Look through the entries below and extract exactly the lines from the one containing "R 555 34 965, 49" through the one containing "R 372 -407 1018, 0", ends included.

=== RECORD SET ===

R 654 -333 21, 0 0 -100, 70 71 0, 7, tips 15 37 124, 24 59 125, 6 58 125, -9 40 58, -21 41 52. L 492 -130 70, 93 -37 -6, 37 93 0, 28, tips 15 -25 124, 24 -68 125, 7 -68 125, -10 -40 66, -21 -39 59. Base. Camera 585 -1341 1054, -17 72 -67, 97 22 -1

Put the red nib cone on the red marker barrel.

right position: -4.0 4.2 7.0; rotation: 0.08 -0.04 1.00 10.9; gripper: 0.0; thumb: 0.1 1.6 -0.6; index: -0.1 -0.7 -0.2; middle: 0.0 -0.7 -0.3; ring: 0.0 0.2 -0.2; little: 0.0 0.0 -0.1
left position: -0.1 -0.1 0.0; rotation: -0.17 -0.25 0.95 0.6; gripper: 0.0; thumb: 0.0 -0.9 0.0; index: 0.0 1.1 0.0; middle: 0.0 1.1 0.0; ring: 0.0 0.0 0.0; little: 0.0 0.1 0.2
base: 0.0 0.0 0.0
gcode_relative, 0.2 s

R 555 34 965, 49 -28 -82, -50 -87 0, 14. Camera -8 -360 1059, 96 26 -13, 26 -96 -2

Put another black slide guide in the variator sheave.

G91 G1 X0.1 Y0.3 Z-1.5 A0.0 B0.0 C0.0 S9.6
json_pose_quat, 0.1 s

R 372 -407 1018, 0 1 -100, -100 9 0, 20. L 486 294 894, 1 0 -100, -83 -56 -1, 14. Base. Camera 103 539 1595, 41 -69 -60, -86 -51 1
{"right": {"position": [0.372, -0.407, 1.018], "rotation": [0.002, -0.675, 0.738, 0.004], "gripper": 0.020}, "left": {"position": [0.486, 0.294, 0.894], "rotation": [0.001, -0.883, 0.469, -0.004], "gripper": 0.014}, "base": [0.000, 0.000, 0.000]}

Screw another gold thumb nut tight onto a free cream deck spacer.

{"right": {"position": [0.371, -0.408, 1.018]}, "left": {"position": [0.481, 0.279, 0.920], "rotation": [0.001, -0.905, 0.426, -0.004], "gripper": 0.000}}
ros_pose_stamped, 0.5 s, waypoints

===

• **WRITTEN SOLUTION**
R 555 34 965, 49 -28 -82, -50 -87 0, 14. Camera -8 -360 1059, 96 26 -13, 26 -96 -2

Put another black slide guide in the variator sheave.

G91 G1 X0.1 Y0.3 Z-1.5 A0.0 B0.0 C0.0 S9.6
json_pose_quat, 0.1 s

R 372 -407 1018, 0 1 -100, -100 9 0, 20. L 486 294 894, 1 0 -100, -83 -56 -1, 14. Base. Camera 103 539 1595, 41 -69 -60, -86 -51 1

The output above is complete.